Human testing of penis transplants from organs grown in a lab using the patient’s own cells are on the near horizon, after successful testing in rabbits. Researchers at North Carolina’s Wake Forest Institute for Regenerative Medicine have successfully engineered the organs, and hope to be able to offer them to men with traumatic injuries or genital abnormalities within five years. The Wake Forest scientists are some of the world leaders in bio-engineering, and have successfully implanted lab-grown human organs such as a gall bladder, a urethra and a vagina.
The testing is expected to be funded at least in part by the Armed Forces Institute of Regenerative Medicine. It is hoped that the technology can be used to help soldiers who have sustained battlefield injuries.

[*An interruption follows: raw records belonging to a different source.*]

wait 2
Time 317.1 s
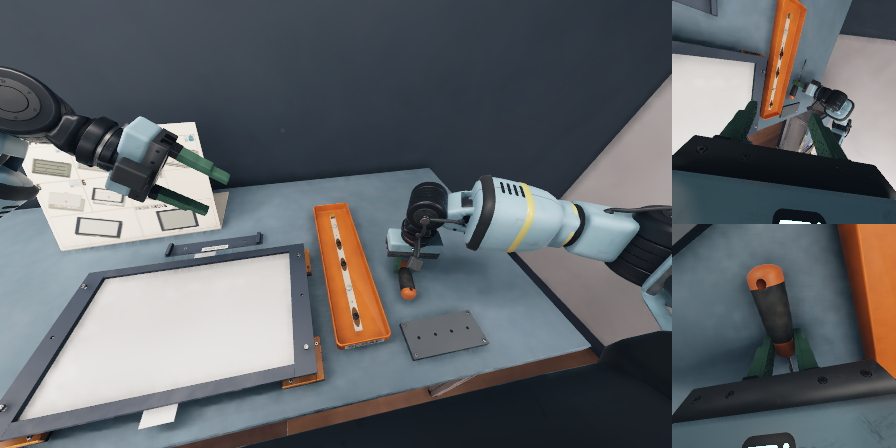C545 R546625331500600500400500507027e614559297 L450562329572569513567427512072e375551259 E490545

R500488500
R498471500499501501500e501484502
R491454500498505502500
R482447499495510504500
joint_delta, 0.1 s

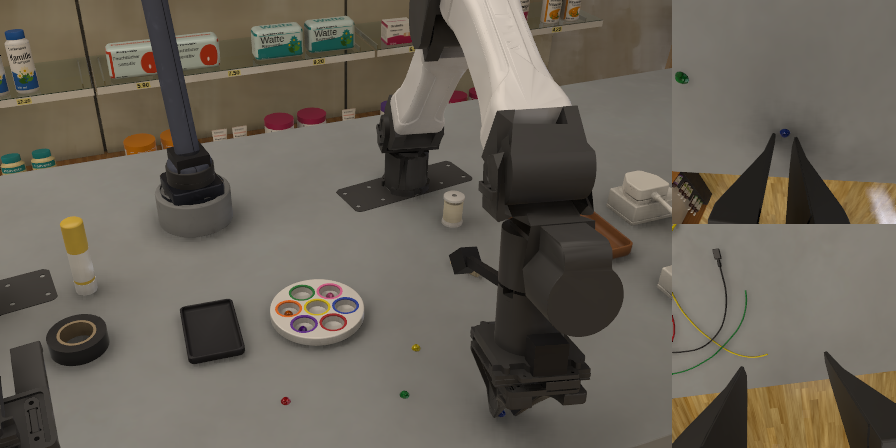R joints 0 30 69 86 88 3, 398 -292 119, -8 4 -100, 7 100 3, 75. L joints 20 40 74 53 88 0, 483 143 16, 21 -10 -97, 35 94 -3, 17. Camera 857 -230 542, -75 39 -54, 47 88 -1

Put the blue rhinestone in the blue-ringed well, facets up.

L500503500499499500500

The process involves growing cells in the lab that are obtained from the patient’s existing genitals, a process that takes four to six weeks. In order to achieve the right shape, it is necessary to get a donor penis from a deceased man. The cells are all stripped from the penis by soaking it in a mild enzyme detergent. This reduces the chance rejection from the new host. What is left provides researchers with a scaffold that they then spread the patient’s own cultured cells over.
One team member, Dr. James Yoo, said it is similar to a building. If all the people and furniture are removed, the building structure is still left, which can then be replaced with new tenants. In the case of a lab-engineered penis, the donated organ is the building and the new patient’s cells are the new tenants.
Testing penises engineered in the same manner for rabbit subjects achieved 12 functioning organs. All the animals attempted to mate after the organs were grafted to the recipients, eight ejaculated successfully and four produced offspring. Although the results are encouraging, human testing is still awaiting Food and Drug Administration (FDA) approval.
Team leader Anthony Atala hopes to see that approval within five years. Atala’s team has already engineered six human penises that are ready for transplantation if approval is granted for the trials. Although the procedure could possibly be used for babies born with ambiguous genitalia, it could not be used for female-to-male sex change operations because of the need to grow the organ in the lab using cells from a male patient’s own genitals.
Atala, who is a paediatric urologist, began the search for transplanting engineered penises in 1992. In 2008 they proved with rabbits that the process was theoretically possible. The inspiration for Atala’s work was babies who are born with “deficient genitalia,” who have no good options. Typically male babies with this condition are given sex-change surgery at birth, which tends to lead to serious psychological problems.
Transplants of lab-grown penises offer great improvements from existing options for replacement organs. In current surgeries a penis is constructed from tissue from the thigh or forearm, which then has a prosthetic inserted to achieve sexual function. The prosthesis is either a rod that is permanently rigid or one that is inflatable, requiring a pump.
Dr. Andrew Kramer, a University of Maryland Medical Center urologist, said while many attempts have been made to re-create a penis, it is difficult to make an organ that functions normally, having the ability to void urine and experience male sexual responses, without which the organ will be unsuccessful. According to the Wake Forest research team, the first step visible on the horizon when trials are initiated may be to begin with partial transplants of the lab-grown penises that might help patients who have erectile dysfunction.